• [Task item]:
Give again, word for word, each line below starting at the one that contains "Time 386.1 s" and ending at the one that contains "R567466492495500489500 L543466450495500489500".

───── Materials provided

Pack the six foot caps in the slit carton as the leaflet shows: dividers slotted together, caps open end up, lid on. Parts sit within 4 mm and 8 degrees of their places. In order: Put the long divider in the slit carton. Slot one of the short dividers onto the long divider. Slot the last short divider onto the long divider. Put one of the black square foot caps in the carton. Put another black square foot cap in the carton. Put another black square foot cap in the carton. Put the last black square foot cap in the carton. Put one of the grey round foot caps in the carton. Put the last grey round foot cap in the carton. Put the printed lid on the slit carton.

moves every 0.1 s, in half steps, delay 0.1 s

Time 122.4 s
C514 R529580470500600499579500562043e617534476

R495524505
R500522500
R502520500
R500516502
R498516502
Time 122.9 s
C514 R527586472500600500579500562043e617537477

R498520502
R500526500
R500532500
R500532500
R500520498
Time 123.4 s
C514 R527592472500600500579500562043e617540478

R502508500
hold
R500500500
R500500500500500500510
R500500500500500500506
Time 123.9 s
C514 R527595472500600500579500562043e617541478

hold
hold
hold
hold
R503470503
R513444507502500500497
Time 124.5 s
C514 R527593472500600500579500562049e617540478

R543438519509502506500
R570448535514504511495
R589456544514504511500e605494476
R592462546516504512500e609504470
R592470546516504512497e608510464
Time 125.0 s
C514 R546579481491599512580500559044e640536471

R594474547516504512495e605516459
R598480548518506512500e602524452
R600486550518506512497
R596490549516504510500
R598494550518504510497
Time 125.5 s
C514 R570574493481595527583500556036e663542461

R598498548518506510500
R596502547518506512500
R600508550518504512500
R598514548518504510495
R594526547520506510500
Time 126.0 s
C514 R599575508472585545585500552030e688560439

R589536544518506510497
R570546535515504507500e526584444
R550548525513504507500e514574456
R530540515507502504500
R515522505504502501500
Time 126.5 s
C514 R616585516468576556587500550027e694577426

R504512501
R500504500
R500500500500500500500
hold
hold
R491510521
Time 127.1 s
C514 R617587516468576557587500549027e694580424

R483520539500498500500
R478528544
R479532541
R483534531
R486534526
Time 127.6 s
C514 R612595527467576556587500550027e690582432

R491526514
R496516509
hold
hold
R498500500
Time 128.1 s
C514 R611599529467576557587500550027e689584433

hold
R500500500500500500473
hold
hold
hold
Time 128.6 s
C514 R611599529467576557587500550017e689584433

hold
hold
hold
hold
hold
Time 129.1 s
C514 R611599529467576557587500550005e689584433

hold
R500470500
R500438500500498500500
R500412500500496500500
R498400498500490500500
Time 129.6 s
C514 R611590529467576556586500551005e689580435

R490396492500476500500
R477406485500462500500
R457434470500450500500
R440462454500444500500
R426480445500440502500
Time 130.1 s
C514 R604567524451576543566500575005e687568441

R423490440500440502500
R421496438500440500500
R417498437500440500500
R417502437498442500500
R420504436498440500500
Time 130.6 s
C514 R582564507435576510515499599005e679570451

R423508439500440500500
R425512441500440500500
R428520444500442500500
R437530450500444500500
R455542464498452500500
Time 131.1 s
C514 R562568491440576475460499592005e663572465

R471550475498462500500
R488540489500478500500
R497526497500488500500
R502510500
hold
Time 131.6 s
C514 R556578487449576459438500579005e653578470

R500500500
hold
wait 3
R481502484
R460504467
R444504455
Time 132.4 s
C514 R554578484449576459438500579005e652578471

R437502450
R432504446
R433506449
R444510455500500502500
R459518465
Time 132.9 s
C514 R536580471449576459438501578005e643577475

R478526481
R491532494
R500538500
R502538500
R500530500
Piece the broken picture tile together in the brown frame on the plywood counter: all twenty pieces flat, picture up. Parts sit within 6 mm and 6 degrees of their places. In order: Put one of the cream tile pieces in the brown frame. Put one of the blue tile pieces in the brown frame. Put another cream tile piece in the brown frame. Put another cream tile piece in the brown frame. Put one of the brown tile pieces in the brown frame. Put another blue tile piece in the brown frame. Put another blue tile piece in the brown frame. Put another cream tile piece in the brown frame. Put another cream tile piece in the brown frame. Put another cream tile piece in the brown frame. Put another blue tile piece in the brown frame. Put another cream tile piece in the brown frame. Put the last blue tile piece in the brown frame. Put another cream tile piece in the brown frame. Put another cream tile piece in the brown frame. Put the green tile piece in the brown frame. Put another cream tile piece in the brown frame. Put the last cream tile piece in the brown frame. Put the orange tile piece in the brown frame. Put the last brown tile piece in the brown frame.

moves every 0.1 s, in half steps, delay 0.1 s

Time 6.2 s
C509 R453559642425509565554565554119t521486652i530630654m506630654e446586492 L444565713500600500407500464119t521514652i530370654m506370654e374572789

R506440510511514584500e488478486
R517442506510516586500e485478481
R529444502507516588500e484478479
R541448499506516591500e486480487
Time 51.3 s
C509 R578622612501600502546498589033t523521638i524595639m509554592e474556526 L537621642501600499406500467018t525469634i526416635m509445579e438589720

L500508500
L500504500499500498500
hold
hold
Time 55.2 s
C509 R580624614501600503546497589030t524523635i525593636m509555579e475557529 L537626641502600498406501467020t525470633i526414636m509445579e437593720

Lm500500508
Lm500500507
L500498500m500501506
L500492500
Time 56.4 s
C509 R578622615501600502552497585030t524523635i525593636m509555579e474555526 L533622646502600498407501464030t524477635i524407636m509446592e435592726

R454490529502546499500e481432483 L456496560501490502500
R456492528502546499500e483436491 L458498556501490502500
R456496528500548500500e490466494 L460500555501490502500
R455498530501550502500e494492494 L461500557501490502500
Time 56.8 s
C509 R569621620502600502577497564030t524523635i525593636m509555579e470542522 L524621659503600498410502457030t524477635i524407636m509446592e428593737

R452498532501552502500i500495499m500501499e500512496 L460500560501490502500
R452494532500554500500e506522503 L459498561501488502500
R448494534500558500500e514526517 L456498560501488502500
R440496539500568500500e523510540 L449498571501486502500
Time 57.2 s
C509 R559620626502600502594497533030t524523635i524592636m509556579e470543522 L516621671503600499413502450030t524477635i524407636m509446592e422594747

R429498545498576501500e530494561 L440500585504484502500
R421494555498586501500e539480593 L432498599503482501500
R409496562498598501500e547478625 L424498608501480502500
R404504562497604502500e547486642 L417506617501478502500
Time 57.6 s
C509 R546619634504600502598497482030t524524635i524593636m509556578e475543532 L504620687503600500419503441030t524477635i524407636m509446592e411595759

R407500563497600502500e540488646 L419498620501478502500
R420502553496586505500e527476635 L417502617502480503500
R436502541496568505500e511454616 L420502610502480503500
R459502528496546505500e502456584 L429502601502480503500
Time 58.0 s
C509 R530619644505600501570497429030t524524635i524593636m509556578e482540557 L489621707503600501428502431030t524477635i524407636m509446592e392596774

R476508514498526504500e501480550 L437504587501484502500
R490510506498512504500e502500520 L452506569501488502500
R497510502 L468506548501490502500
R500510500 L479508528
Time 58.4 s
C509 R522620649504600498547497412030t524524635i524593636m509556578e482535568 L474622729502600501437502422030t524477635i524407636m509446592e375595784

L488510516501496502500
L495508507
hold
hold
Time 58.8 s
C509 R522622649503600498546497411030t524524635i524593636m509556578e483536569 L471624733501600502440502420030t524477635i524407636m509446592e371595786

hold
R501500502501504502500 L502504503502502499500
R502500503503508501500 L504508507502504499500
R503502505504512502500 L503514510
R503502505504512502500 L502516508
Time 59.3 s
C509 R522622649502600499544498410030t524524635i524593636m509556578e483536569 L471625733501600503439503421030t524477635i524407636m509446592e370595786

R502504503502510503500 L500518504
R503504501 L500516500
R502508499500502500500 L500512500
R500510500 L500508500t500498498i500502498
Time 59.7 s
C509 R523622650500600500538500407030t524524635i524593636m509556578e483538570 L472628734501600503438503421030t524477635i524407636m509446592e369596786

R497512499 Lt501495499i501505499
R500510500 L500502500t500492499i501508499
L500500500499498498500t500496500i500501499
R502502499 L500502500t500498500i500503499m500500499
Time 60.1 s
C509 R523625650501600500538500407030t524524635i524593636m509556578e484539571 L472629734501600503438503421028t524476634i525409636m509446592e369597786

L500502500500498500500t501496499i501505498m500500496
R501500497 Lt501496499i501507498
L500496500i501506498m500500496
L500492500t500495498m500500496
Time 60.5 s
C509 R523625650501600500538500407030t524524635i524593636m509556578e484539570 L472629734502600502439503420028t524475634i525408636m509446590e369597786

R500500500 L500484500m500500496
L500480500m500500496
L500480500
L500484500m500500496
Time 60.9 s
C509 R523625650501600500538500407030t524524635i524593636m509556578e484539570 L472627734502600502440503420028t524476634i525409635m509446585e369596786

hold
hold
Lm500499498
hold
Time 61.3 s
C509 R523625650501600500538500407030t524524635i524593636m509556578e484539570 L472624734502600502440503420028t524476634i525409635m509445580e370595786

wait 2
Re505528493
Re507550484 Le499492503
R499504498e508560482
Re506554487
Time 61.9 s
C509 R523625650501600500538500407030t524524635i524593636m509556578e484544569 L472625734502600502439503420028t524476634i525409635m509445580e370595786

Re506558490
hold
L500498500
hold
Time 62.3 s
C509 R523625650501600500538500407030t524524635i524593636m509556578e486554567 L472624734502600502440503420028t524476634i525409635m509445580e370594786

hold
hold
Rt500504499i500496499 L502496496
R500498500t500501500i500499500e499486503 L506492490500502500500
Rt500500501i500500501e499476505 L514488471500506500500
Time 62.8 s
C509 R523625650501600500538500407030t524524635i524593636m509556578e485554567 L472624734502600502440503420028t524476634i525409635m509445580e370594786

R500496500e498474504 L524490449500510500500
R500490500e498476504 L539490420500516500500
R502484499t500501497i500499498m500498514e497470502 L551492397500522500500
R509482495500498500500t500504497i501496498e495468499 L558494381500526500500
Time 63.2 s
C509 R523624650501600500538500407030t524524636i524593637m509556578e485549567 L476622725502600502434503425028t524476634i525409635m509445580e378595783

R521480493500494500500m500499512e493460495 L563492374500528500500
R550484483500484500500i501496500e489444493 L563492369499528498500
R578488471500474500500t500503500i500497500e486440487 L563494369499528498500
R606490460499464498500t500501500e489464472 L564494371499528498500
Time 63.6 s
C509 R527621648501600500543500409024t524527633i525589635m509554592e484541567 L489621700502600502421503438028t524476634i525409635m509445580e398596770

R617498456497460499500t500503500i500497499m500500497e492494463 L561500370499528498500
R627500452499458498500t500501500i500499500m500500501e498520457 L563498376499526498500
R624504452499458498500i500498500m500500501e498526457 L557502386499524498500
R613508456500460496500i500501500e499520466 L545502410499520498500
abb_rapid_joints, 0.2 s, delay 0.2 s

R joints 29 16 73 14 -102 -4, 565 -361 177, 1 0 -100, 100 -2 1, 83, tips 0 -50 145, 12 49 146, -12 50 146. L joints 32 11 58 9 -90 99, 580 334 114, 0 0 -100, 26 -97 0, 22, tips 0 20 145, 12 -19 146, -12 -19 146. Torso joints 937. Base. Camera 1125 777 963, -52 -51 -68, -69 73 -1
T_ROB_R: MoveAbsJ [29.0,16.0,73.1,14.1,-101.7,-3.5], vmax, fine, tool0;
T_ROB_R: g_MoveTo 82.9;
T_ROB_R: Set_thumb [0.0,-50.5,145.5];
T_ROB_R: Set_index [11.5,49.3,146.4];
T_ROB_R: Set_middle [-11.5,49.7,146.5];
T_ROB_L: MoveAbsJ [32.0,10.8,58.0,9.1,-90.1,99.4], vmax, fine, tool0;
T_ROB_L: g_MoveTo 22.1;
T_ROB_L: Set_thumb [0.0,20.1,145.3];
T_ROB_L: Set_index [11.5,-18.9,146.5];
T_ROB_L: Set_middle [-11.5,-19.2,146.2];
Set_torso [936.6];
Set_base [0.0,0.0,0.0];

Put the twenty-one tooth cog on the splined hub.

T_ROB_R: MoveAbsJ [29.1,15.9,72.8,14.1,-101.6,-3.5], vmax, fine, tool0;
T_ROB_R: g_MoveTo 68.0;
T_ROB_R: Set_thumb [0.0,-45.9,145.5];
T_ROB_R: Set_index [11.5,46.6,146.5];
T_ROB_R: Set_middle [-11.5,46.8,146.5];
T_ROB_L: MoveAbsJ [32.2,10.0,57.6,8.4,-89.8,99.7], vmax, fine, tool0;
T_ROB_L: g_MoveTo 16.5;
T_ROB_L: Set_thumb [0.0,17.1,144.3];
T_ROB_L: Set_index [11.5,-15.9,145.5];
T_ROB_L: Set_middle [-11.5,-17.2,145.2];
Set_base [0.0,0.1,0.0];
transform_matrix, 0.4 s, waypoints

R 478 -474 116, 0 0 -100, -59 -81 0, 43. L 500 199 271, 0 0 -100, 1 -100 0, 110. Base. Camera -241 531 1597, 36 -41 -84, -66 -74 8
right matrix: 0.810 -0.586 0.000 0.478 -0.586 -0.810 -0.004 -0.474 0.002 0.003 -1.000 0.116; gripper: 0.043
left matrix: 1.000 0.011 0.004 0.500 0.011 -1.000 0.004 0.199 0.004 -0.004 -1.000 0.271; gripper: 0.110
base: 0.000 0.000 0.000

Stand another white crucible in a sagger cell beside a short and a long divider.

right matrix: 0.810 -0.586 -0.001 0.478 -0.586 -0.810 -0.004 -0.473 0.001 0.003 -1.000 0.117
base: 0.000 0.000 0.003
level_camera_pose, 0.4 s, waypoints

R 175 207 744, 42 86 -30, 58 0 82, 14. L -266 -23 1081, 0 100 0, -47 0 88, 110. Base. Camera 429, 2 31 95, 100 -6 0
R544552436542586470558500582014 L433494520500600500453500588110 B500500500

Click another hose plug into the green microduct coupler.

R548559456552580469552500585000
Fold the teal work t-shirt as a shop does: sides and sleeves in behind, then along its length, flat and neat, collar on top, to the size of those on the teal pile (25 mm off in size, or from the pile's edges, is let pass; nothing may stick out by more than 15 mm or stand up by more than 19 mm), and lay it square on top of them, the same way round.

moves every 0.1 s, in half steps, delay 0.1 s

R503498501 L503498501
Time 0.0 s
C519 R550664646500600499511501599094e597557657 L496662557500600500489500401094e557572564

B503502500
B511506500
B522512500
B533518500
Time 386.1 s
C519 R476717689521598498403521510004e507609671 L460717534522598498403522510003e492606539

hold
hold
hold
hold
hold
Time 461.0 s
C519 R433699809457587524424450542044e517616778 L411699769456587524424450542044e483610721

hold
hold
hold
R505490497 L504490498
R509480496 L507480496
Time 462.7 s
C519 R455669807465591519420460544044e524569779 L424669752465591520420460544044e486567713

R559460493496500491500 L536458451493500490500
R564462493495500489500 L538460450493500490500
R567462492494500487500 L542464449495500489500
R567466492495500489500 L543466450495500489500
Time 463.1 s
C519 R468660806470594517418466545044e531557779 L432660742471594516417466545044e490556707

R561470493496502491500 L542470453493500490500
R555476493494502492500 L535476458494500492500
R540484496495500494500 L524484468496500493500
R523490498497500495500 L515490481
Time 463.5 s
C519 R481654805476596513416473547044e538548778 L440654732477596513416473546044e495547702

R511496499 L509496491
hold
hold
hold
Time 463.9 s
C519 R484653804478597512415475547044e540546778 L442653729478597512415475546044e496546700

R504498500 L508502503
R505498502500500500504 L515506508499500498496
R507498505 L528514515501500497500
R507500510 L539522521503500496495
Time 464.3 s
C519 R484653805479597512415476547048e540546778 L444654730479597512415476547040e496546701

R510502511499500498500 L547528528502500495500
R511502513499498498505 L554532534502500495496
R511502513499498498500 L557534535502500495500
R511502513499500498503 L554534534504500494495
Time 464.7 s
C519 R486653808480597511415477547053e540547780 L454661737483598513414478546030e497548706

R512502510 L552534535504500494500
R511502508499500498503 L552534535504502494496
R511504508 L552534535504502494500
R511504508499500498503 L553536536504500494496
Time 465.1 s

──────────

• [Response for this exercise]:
Time 386.1 s
C519 R476717689521598498403521510004e507609671 L460717534522598498403522510003e492606539

hold
hold
hold
hold
hold
Time 461.0 s
C519 R433699809457587524424450542044e517616778 L411699769456587524424450542044e483610721

hold
hold
hold
R505490497 L504490498
R509480496 L507480496
Time 462.7 s
C519 R455669807465591519420460544044e524569779 L424669752465591520420460544044e486567713

R559460493496500491500 L536458451493500490500
R564462493495500489500 L538460450493500490500
R567462492494500487500 L542464449495500489500
R567466492495500489500 L543466450495500489500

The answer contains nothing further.